The US – Iran peace talks are at a stalemate, and tensions flared up last week with multiple violent clashes reported. The Strait of Hormuz is still closed, which means that the oil price remains elevated and inflationary pressures grow. As part of a deal, Tehran leaders have asked for a ceasefire between Israel and Lebanon – this would also be a condition for the reopening of the Strait.
This week, attention will turn to US inflation with the release of the CPI report, which will show the extent of the impact from higher oil prices.
Economic Calendar Highlights
There are no major releases throughout the first two days of the week, but action will pick up on Wednesday, with the release of the US Consumer Price Index (CPI), scheduled at 12:30 pm GMT. The monthly Core CPI is expected to jump 0.5% from the previous 0.4%, but the headline CPI is expected to drop 0.3% from the previous 0.6%. Higher inflation eventually leads to a hawkish Fed (higher rates). According to the CME FedWatch tool, at the time of writing, there’s a 95.4% chance the Fed will maintain the rate unchanged at the June meeting.

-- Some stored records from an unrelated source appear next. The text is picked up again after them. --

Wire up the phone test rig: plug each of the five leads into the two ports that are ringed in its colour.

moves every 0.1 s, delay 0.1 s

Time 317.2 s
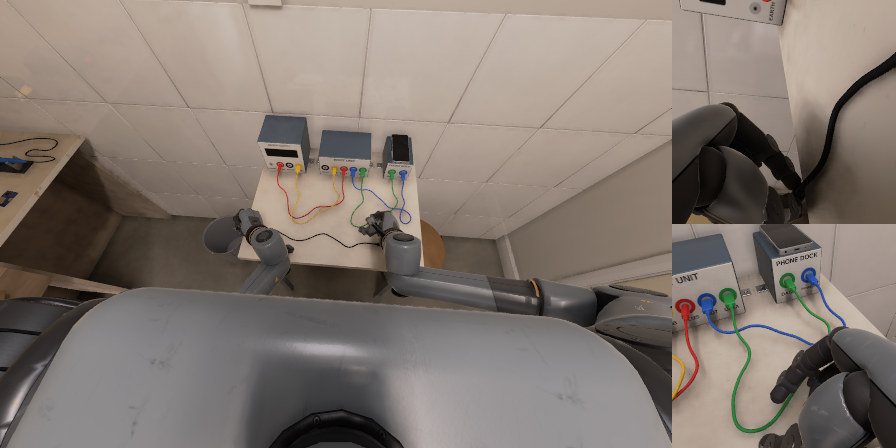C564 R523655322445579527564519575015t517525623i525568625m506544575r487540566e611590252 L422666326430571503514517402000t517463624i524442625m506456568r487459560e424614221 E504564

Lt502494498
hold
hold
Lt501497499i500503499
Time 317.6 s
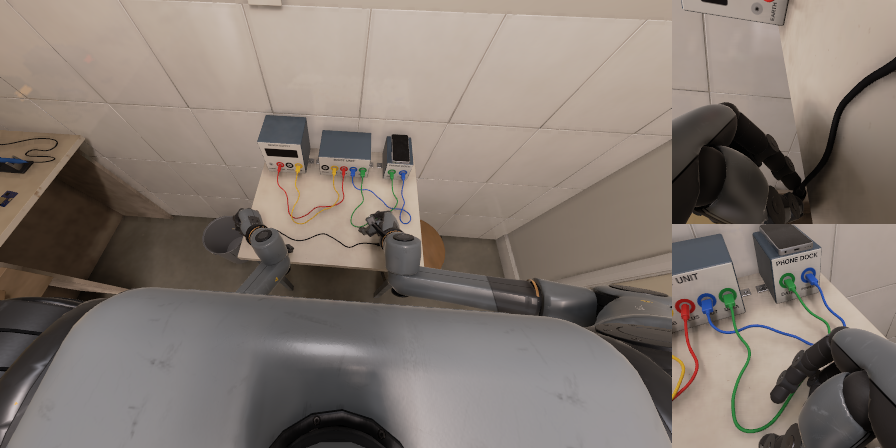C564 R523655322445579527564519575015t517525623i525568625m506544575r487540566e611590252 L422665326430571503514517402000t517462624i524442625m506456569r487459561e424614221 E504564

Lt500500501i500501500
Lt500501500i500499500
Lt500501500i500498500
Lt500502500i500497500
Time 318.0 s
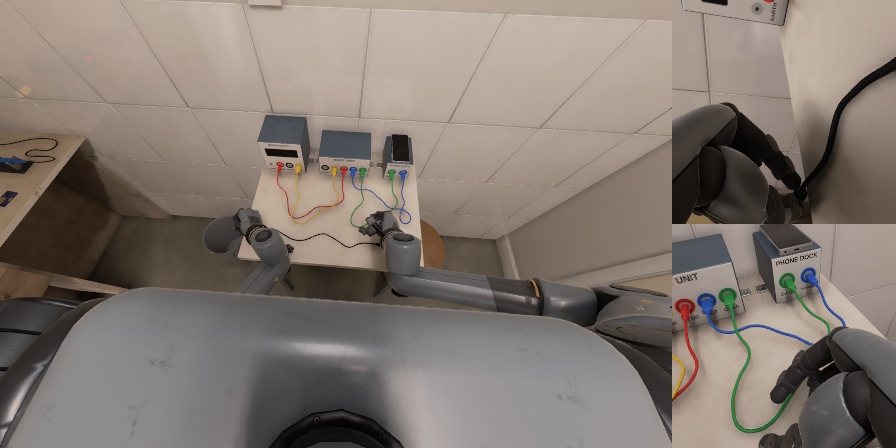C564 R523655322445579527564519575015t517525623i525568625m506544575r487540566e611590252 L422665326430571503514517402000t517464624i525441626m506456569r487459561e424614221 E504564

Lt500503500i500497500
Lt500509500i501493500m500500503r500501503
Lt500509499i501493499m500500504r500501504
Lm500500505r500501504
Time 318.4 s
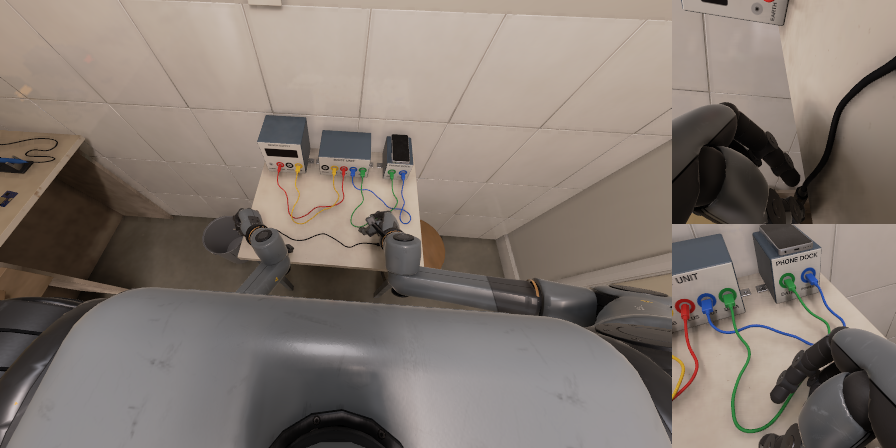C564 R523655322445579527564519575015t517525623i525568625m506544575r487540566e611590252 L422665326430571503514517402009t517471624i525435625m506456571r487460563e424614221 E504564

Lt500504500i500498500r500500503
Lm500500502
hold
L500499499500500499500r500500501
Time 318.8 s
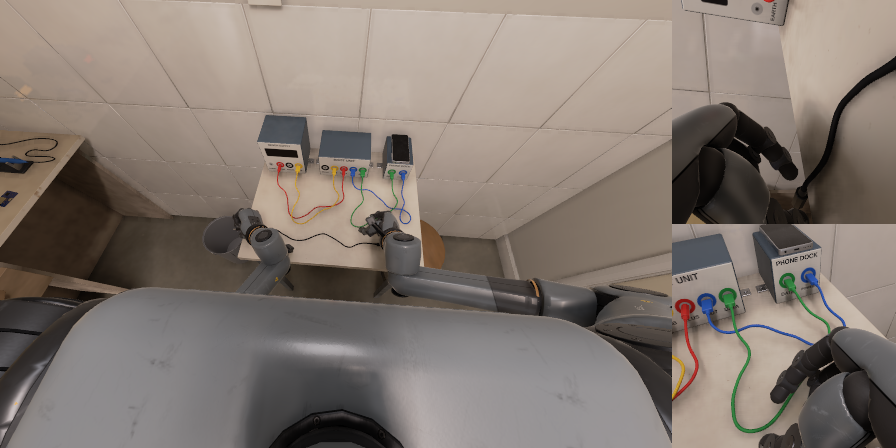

Traders’ attention will shift towards the euro on Thursday, as the European Central Bank (ECB) is expected to raise the interest rate from the current 2.15% to 2.40%. The release is scheduled for 12:15 pm GMT and will be followed at 12:45 pm GMT by the ECB press conference, where ECB President Christine Lagarde will discuss the interest rate decision and will probably provide clues on the ECB’s next moves.
The US Producer Price Index (PPI) will also be released on Thursday, at 12:30 pm GMT. The indicator has inflationary implications because a higher price charged by producers will eventually be passed on to the consumer.
Technical Outlook – EUR/USD
The dollar ended last week very strong, after a lot of back-and-forth on the support at 1.1600. Now this key support is clearly broken, and the pair is trading below all three moving averages (50-day, 100-day, and 200-day MAs).
The next probable destination is the support at 1.1400, where we will likely see a bounce higher. If/when the pair reaches the mentioned support, the RSI will probably become oversold, raising the probability of a bounce higher. A break of 1.1400 would mark the end of the long-term trading range between 1.1900 and 1.1400.